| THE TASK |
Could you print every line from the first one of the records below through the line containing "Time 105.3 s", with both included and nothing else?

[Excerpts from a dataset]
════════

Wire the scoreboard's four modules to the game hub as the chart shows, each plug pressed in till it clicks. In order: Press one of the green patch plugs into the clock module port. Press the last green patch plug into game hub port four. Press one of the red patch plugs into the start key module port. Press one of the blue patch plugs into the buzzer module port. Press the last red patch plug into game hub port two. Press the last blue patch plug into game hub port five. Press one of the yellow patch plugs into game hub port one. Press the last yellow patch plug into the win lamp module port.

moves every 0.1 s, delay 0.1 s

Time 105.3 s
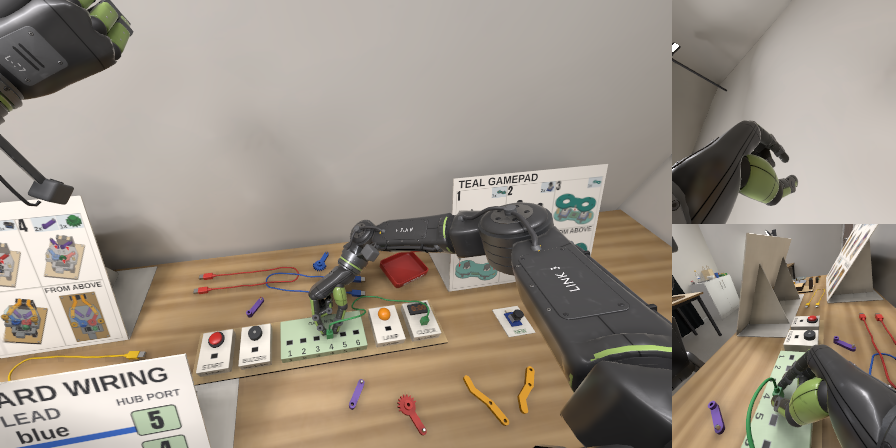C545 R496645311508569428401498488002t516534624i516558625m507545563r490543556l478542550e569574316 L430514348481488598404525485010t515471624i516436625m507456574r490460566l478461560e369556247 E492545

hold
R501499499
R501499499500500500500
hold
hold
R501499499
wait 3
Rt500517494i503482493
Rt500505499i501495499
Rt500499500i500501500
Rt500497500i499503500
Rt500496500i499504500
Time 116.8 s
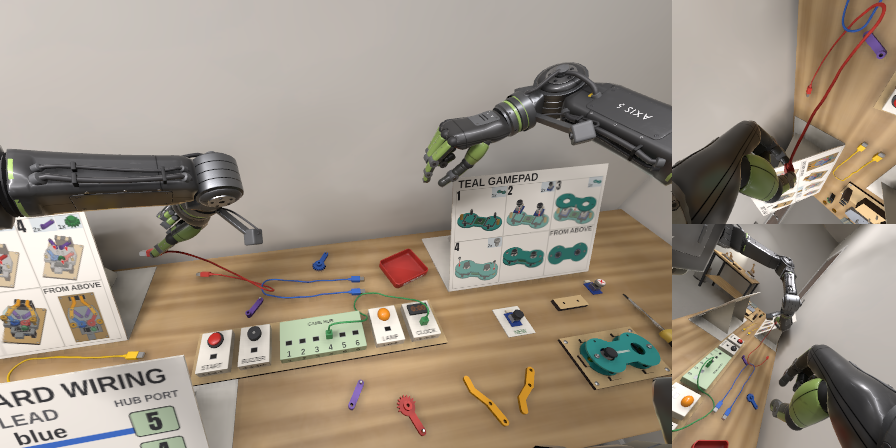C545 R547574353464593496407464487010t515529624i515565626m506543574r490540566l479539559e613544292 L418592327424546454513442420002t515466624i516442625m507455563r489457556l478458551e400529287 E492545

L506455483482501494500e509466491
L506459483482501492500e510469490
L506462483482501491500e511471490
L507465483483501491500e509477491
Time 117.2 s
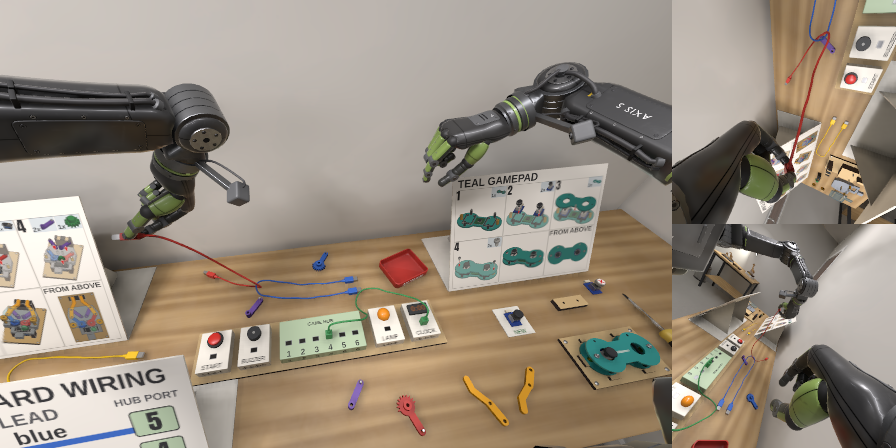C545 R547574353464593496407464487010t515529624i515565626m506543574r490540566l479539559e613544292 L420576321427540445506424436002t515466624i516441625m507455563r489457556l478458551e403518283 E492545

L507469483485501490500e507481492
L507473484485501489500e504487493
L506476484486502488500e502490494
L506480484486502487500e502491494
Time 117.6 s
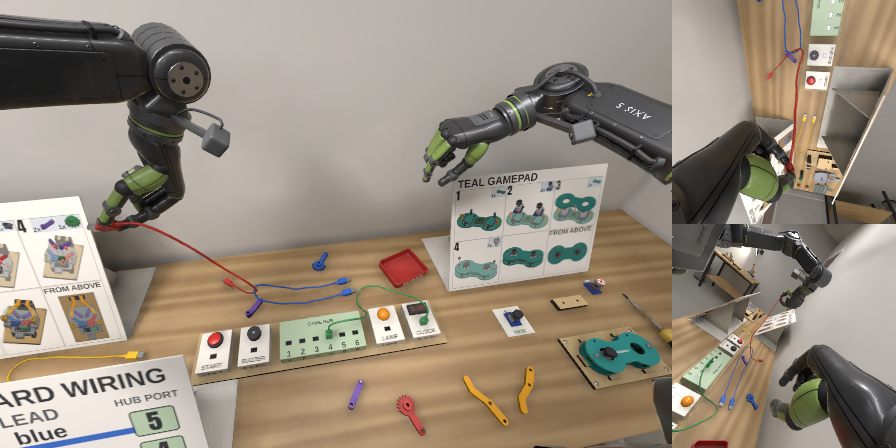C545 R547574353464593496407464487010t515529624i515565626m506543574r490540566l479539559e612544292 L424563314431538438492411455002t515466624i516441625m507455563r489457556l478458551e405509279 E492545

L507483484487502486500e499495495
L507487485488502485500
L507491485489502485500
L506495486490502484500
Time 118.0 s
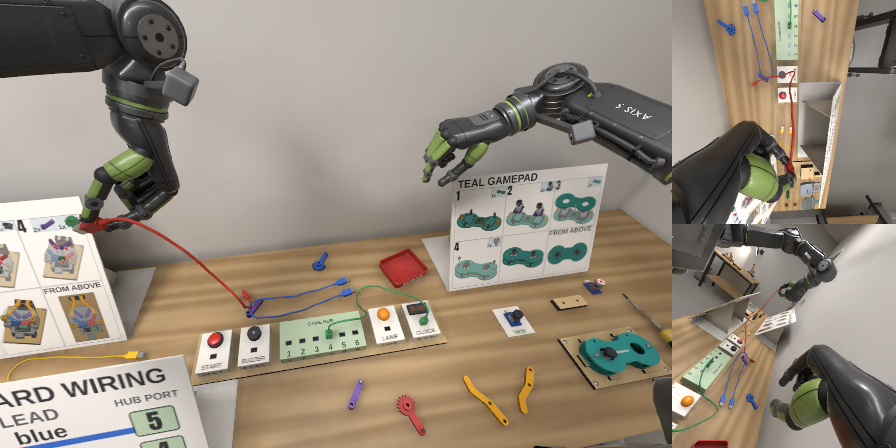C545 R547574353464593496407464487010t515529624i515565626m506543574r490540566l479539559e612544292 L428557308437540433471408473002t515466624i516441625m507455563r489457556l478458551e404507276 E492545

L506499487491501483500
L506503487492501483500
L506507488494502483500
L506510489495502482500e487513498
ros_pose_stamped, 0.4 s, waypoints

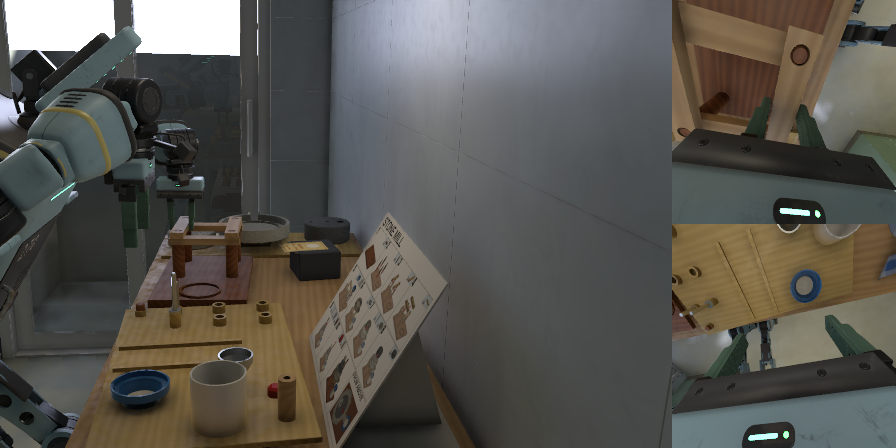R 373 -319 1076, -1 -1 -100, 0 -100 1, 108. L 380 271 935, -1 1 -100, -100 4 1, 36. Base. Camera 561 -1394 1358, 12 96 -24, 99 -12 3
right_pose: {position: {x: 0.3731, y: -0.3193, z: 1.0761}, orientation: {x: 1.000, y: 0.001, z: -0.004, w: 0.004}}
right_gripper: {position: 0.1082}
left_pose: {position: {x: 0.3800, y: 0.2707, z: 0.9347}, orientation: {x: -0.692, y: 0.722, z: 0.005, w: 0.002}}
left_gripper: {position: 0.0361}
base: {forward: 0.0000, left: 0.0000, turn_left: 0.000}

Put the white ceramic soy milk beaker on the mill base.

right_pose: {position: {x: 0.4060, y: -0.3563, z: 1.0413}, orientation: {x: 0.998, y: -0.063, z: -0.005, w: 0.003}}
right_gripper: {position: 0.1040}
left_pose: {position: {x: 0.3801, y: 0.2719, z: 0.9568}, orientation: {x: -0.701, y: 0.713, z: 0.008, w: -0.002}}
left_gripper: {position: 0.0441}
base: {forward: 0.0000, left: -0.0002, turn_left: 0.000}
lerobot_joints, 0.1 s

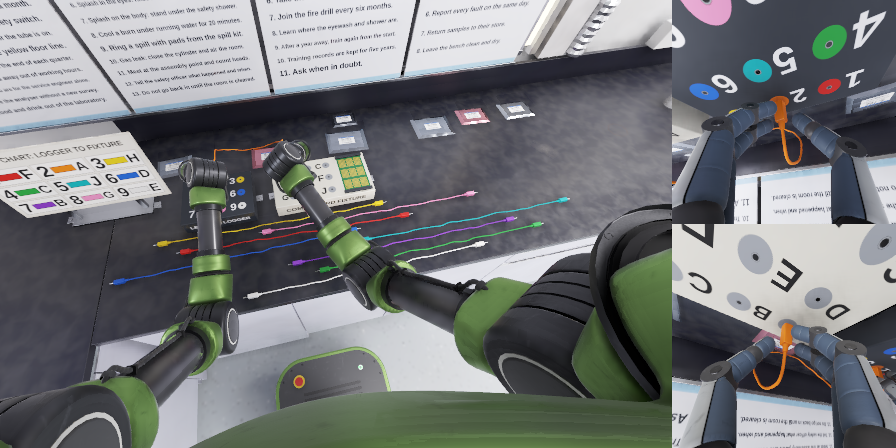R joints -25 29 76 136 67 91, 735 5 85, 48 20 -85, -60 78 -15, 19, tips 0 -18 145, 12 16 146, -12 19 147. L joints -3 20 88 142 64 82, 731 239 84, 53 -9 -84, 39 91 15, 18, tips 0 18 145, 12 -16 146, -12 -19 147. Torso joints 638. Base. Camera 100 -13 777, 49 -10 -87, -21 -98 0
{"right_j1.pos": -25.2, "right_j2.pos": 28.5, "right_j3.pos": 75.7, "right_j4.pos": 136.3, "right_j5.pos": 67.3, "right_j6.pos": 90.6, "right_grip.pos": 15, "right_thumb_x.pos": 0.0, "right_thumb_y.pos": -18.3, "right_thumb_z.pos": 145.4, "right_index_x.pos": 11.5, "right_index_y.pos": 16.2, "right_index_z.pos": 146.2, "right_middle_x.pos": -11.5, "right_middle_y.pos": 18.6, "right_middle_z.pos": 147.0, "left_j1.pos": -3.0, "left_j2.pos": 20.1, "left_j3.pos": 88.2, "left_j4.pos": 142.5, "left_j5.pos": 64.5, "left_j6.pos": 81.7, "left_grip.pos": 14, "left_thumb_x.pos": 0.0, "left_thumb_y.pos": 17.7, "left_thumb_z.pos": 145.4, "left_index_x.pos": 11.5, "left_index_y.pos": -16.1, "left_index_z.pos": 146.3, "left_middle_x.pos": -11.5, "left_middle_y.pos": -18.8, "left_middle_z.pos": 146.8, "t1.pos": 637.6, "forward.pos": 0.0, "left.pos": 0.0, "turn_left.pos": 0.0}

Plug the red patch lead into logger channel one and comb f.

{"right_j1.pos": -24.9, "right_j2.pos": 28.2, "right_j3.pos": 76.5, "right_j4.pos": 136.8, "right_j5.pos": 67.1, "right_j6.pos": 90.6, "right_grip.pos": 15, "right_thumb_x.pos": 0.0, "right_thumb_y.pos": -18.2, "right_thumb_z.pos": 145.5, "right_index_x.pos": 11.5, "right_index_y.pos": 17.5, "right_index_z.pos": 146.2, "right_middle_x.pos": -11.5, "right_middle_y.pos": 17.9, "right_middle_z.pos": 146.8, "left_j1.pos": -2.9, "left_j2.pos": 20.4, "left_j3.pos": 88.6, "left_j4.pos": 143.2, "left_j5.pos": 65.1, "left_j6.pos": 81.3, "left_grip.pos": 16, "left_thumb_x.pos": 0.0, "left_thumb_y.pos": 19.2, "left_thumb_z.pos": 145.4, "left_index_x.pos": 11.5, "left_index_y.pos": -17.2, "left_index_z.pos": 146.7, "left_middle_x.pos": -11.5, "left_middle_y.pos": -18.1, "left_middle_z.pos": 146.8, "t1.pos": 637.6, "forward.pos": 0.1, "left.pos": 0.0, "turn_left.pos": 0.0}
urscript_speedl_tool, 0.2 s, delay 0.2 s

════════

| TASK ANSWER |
Wire the scoreboard's four modules to the game hub as the chart shows, each plug pressed in till it clicks. In order: Press one of the green patch plugs into the clock module port. Press the last green patch plug into game hub port four. Press one of the red patch plugs into the start key module port. Press one of the blue patch plugs into the buzzer module port. Press the last red patch plug into game hub port two. Press the last blue patch plug into game hub port five. Press one of the yellow patch plugs into game hub port one. Press the last yellow patch plug into the win lamp module port.

moves every 0.1 s, delay 0.1 s

Time 105.3 s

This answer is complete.